L’histoire pas si lointaine nous parle de la tragédie du silence professionnel. Au début du vingtième siècle, le sociologue Max Weber affirmait que les intellectuels ne devaient émettre aucune opinion politique ni dire quoi que ce soit qui puisse être considéré comme partisan. Comme nous le savons, sous le nazisme, non seulement les psychiatres mais la plupart des membres du clergé, professeurs, avocats, médecins et autres penseurs allemands sont devenus des catalyseurs passifs de certaines des pires atrocités commises par un dirigeant politique dangereux. . L’Association médicale mondiale a publié sa Déclaration de Genève de 1948 (Association médicale mondiale, 2017) après avoir reconnu que le silence ou la collusion active avec un régime destructeur est contraire aux objectifs humanitaires de la médecine.

Nous vivons dans des circonstances où les normes et standards de la pratique médicale exigeraient que nous parlions afin de protéger la santé et la sécurité de la société. Un dirigeant politique majeur est suffisamment handicapé pour répondre, apparemment, à la définition juridique de la folie. Pour tous les pouvoirs qu’il détient, il devrait être considéré comme dangereux jusqu’à preuve du contraire par des tests neuropsychiatriques approfondis. Pourtant, seul un écran de dix minutes «fumée et miroirs» a été réalisé pour éviter un véritable examen. Pour le psychiatre responsable, ces stratagèmes déclenchent de plus grandes alarmes, car ils indiquent eux-mêmes la pathologie, sinon une tentative extrême de son entourage de masquer la pathologie.

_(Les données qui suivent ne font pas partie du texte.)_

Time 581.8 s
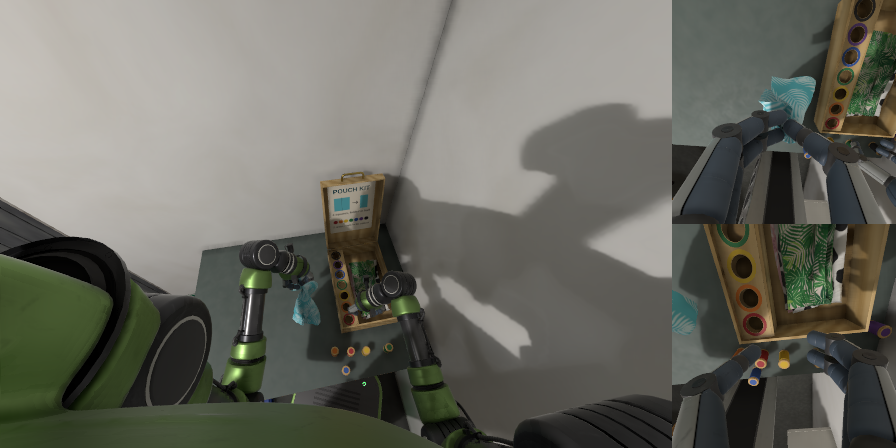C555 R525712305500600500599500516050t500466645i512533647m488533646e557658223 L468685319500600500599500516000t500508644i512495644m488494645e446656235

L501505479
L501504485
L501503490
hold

Un livre à but non lucratif destiné à un service public (Lee, 2017) a prédit, il y a dix mois, que le pays pensait que son nouveau président allait s’installer dans son bureau, que son état allait empirer avec le temps. armes nucléaires. Des mois plus tard, les menaces répétées d’utiliser l’arsenal nucléaire ont commencé. Maintenant, le ministère de la Défense a subtilement mis fin à la politique de “non-première grève” et préconise l’utilisation de plus petites armes nucléaires (aussi grandes que celles éliminant Hiroshima et Nagasaki) (US Department of Defense, 2018). Il y a des tentatives pour saper les efforts diplomatiques déployés sur la péninsule coréenne pour rendre la guerre inévitable. Certains observateurs experts estiment que des préparatifs de guerre sont en cours avec l’Iran. Le “Doomsday Clock” du Bulletin des scientifiques atomiques est actuellement aussi proche que jamais de l’apocalypse symbolique.

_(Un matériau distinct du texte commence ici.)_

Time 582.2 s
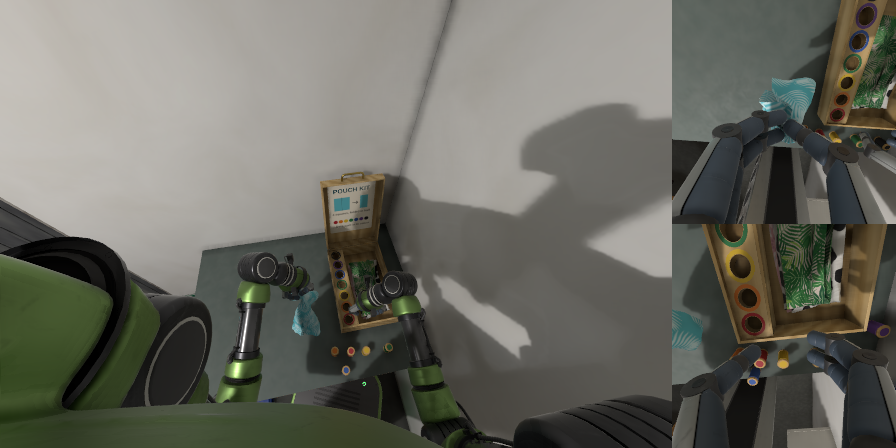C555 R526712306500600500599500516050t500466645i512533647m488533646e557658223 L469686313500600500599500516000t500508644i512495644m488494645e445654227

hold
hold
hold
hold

Alors, pourquoi les psychiatres sont-ils si attachés à la “règle de Goldwater”? Ils ne sont pas. Comme l’a dit un psychologue de renommée mondiale, lorsqu’un journaliste a posé une question sur la version de la règle du psychologue: «Je m’en fous», comme l’a dit un psychiatre: «Le préambule du code de déontologie de l’American Psychiatric Association La responsabilité incombe avant tout à mes patients ainsi qu’à la société, et non à une personnalité publique [et] à l’American Psychiatric Association »(Brave New Films, 2018). Beaucoup de psychiatres n’avaient même pas entendu parler de la règle avant cette administration. En bref, il s’agissait d’une règle obscure en voie de disparition, contredite par la science et l’évolution des pratiques – jusqu’à ce qu’elle acquière une opportunité politique.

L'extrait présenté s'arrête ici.